We walked into her personal office, and she called the hospital to get me all set up.  My heart was pounding, and I couldn't believe in less than 24 hours I would be at the hospital (hopefully!) in labor! We were to report to the hospital at 6 a.m., and my midwife would arrive shortly after to break my water.

I walked out of my midwife's office full of emotions.  I was excited, scared, nervous, feeling guilty about how August will feel, and wishing I had more time with him just the two of us.  I hope that doesn't sound bad, but sometimes I feel like I don't make the best of time with him. 
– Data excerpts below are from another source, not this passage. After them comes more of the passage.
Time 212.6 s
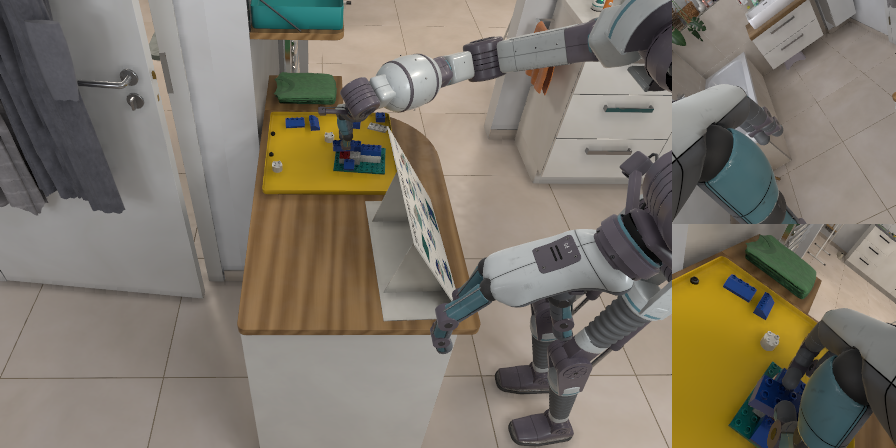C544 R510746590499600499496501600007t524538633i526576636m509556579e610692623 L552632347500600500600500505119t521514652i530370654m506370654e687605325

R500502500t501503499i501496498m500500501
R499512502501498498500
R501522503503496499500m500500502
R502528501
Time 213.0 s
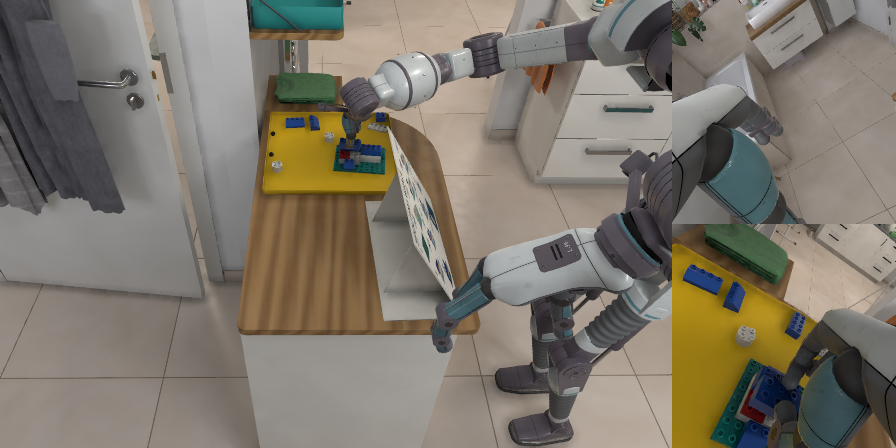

That afternoon I got all of my cleaning done, except mopping the floor.  That would have bothered me a lot with my first pregnancy, but this go around, I was just glad it looked clean, haha. That night we went to church where Adam and the rest of the mission team shared about their trip to Haiti. One of our friends snapped a couple pictures of us with his phone after the service.

 




 When church was over, my parents followed us home to get August's car seat and all of his things for the next few days.  I cried as they were leaving, knowing things would never be the same again.  I had so many mixed emotions.  I think it was so hard because August is so young.  He was only 15 months old.  Still a baby himself.  I felt guilty for taking away his baby-hood.  But I knew having a baby is a good thing, and it would bring joy to our family.

By the time we had said our goodbyes to August, it was about 9:15 p.m.  Adam and I realized that we never ate any supper.  (We fed August before church, but not ourselves apparently.) The thought of fast food sounded disgusting to me, but I also wanted to get in bed quickly.  We decided we better take advantage of the evening alone though, so we went to Cracker Barrel- the same place we had our last date before August was born.  I guess it's tradition now.  I ordered the same meal as before- blueberry pancakes with eggs and bacon.  My pre-labor meal of choice. :)  I was allowed to eat breakfast in the  morning before I arrived at the hospital, but I knew I would be too nervous to eat much. 

After we got home from dinner, we packed a few more things and left out our last minute things for the next morning.  I took a couple Benadryl in hopes it would help me sleep.  (This is what my OBGYN suggested before August's birth.)  I don't know that it actually did anything.  I took a shower, dried my hair, and tried to wind down.  We finally made it to bed around midnight.  I tossed and turned all night in anticipation of the next day.  The day we would meet Jude.